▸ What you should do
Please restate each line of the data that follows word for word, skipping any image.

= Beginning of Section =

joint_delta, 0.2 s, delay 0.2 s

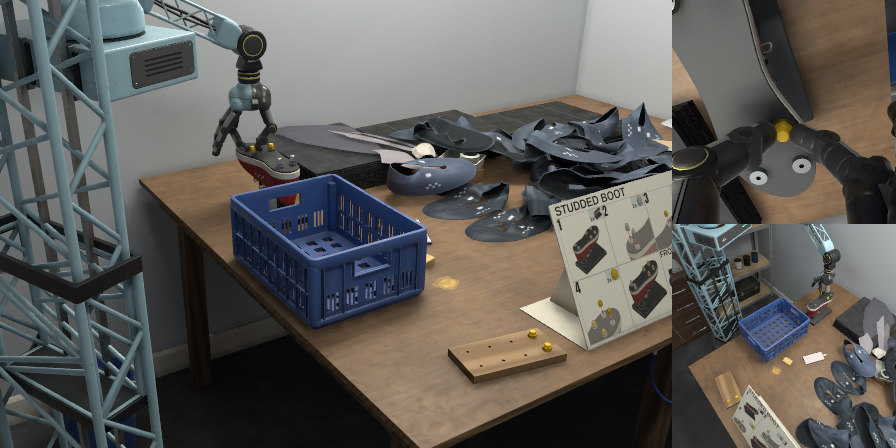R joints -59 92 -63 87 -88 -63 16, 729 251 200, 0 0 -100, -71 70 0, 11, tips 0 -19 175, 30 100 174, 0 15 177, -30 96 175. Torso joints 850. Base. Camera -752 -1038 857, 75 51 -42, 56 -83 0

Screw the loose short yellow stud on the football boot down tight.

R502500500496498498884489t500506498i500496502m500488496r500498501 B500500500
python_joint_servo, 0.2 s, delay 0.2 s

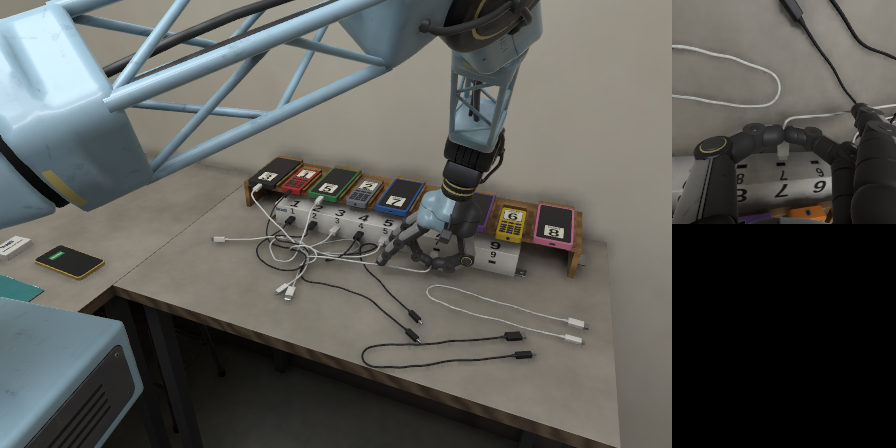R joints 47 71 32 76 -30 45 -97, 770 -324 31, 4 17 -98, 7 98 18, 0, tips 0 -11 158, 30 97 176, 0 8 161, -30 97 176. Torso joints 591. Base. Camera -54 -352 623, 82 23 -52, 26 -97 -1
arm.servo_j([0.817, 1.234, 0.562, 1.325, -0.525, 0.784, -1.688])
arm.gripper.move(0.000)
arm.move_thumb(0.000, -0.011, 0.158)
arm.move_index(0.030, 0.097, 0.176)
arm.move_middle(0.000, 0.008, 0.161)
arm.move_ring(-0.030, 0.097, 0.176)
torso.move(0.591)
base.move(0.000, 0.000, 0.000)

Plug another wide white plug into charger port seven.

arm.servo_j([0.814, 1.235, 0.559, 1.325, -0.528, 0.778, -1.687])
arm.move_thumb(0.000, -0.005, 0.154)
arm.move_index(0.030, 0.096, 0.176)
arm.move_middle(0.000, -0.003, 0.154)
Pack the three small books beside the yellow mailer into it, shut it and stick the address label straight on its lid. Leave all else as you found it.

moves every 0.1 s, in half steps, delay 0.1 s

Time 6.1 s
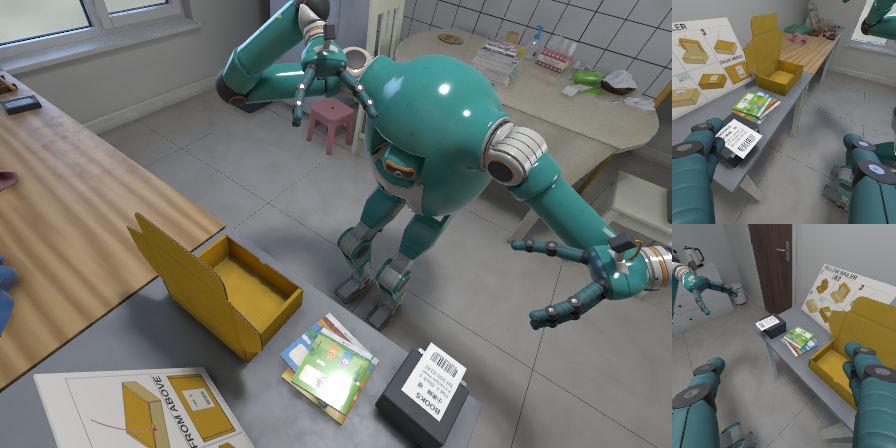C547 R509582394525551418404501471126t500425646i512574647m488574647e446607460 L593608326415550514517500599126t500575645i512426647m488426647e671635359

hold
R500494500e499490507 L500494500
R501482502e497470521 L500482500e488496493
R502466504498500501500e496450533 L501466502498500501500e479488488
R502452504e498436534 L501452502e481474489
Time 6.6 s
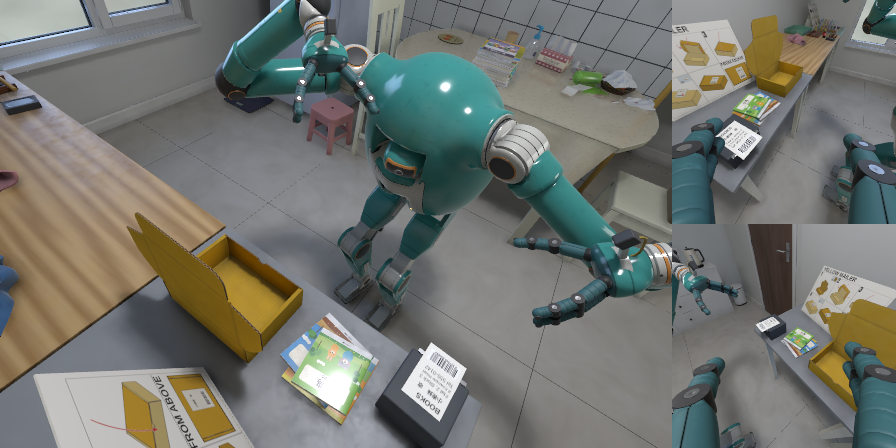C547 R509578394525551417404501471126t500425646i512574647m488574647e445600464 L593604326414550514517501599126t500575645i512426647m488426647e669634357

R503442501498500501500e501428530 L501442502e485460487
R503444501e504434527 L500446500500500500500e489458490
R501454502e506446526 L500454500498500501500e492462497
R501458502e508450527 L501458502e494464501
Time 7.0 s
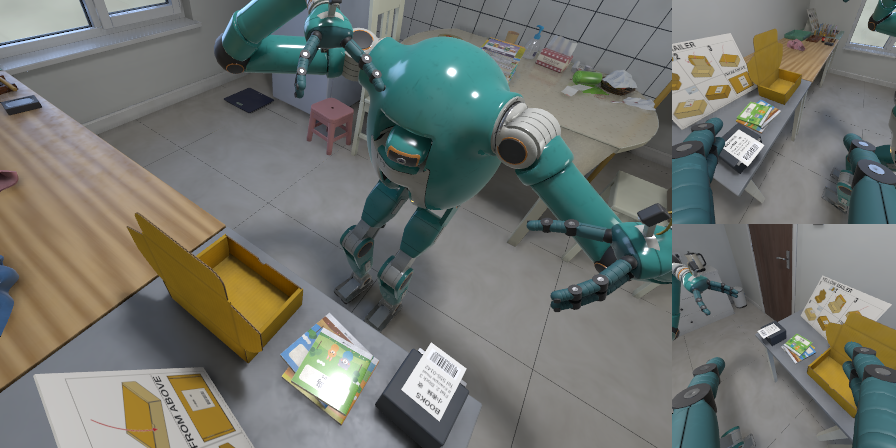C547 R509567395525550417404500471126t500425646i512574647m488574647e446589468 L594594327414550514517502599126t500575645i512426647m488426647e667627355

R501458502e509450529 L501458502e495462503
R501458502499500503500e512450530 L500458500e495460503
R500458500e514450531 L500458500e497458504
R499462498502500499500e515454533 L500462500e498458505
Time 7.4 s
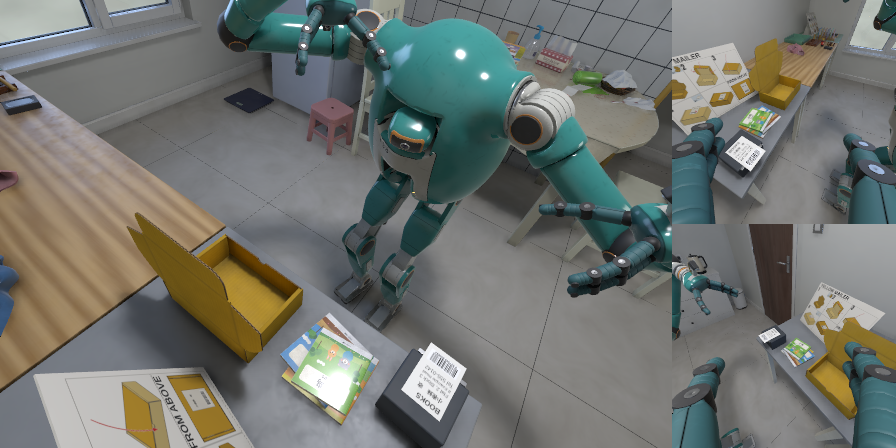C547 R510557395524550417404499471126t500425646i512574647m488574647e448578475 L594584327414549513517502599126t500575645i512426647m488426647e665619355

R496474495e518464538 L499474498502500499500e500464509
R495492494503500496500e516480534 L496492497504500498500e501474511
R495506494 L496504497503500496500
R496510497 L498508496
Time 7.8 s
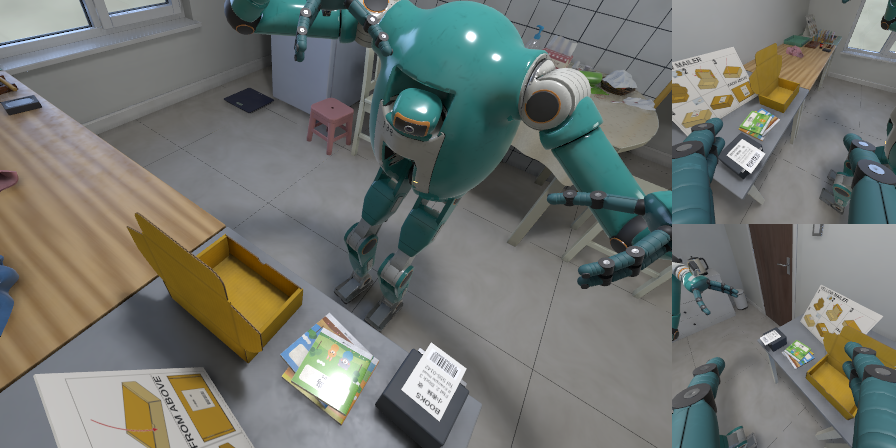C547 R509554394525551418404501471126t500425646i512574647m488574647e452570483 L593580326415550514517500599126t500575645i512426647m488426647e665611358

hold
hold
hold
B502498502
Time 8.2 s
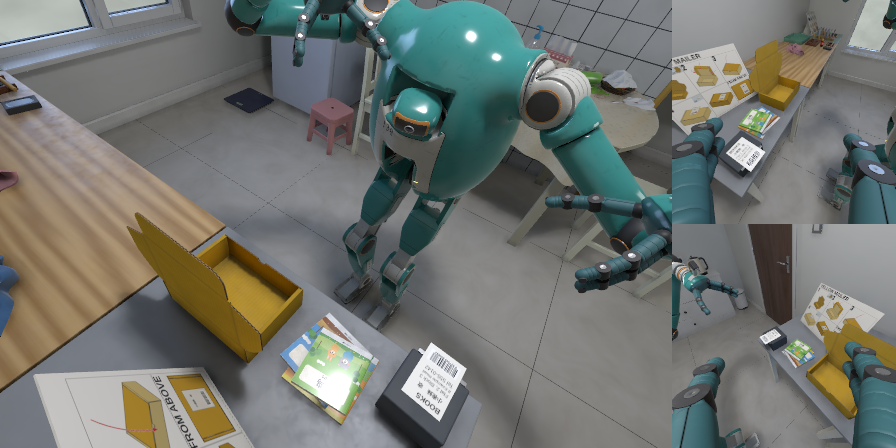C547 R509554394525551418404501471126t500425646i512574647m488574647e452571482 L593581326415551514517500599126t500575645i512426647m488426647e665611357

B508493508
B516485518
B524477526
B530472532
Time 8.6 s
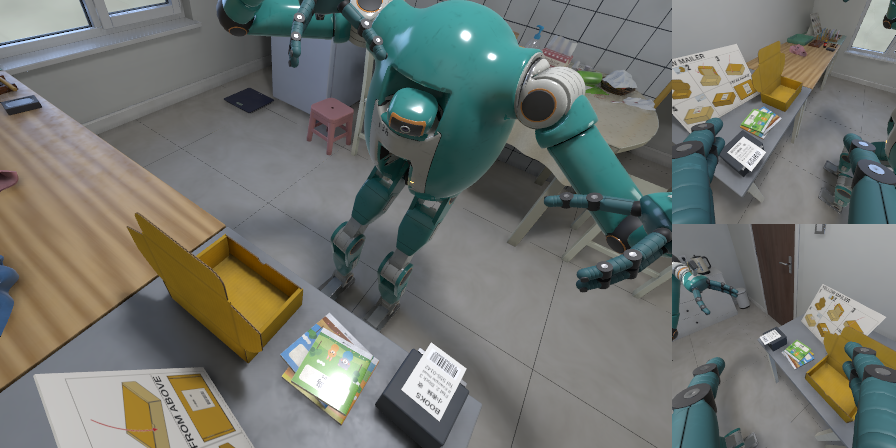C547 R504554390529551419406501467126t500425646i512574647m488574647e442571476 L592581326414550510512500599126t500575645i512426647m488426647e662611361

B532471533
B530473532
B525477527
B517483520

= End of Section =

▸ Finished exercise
joint_delta, 0.2 s, delay 0.2 s

R joints -59 92 -63 87 -88 -63 16, 729 251 200, 0 0 -100, -71 70 0, 11, tips 0 -19 175, 30 100 174, 0 15 177, -30 96 175. Torso joints 850. Base. Camera -752 -1038 857, 75 51 -42, 56 -83 0

Screw the loose short yellow stud on the football boot down tight.

R502500500496498498884489t500506498i500496502m500488496r500498501 B500500500
python_joint_servo, 0.2 s, delay 0.2 s

R joints 47 71 32 76 -30 45 -97, 770 -324 31, 4 17 -98, 7 98 18, 0, tips 0 -11 158, 30 97 176, 0 8 161, -30 97 176. Torso joints 591. Base. Camera -54 -352 623, 82 23 -52, 26 -97 -1
arm.servo_j([0.817, 1.234, 0.562, 1.325, -0.525, 0.784, -1.688])
arm.gripper.move(0.000)
arm.move_thumb(0.000, -0.011, 0.158)
arm.move_index(0.030, 0.097, 0.176)
arm.move_middle(0.000, 0.008, 0.161)
arm.move_ring(-0.030, 0.097, 0.176)
torso.move(0.591)
base.move(0.000, 0.000, 0.000)

Plug another wide white plug into charger port seven.

arm.servo_j([0.814, 1.235, 0.559, 1.325, -0.528, 0.778, -1.687])
arm.move_thumb(0.000, -0.005, 0.154)
arm.move_index(0.030, 0.096, 0.176)
arm.move_middle(0.000, -0.003, 0.154)
Pack the three small books beside the yellow mailer into it, shut it and stick the address label straight on its lid. Leave all else as you found it.

moves every 0.1 s, in half steps, delay 0.1 s

Time 6.1 s
C547 R509582394525551418404501471126t500425646i512574647m488574647e446607460 L593608326415550514517500599126t500575645i512426647m488426647e671635359

hold
R500494500e499490507 L500494500
R501482502e497470521 L500482500e488496493
R502466504498500501500e496450533 L501466502498500501500e479488488
R502452504e498436534 L501452502e481474489
Time 6.6 s
C547 R509578394525551417404501471126t500425646i512574647m488574647e445600464 L593604326414550514517501599126t500575645i512426647m488426647e669634357

R503442501498500501500e501428530 L501442502e485460487
R503444501e504434527 L500446500500500500500e489458490
R501454502e506446526 L500454500498500501500e492462497
R501458502e508450527 L501458502e494464501
Time 7.0 s
C547 R509567395525550417404500471126t500425646i512574647m488574647e446589468 L594594327414550514517502599126t500575645i512426647m488426647e667627355

R501458502e509450529 L501458502e495462503
R501458502499500503500e512450530 L500458500e495460503
R500458500e514450531 L500458500e497458504
R499462498502500499500e515454533 L500462500e498458505
Time 7.4 s
C547 R510557395524550417404499471126t500425646i512574647m488574647e448578475 L594584327414549513517502599126t500575645i512426647m488426647e665619355

R496474495e518464538 L499474498502500499500e500464509
R495492494503500496500e516480534 L496492497504500498500e501474511
R495506494 L496504497503500496500
R496510497 L498508496
Time 7.8 s
C547 R509554394525551418404501471126t500425646i512574647m488574647e452570483 L593580326415550514517500599126t500575645i512426647m488426647e665611358

hold
hold
hold
B502498502
Time 8.2 s
C547 R509554394525551418404501471126t500425646i512574647m488574647e452571482 L593581326415551514517500599126t500575645i512426647m488426647e665611357

B508493508
B516485518
B524477526
B530472532
Time 8.6 s
C547 R504554390529551419406501467126t500425646i512574647m488574647e442571476 L592581326414550510512500599126t500575645i512426647m488426647e662611361

B532471533
B530473532
B525477527
B517483520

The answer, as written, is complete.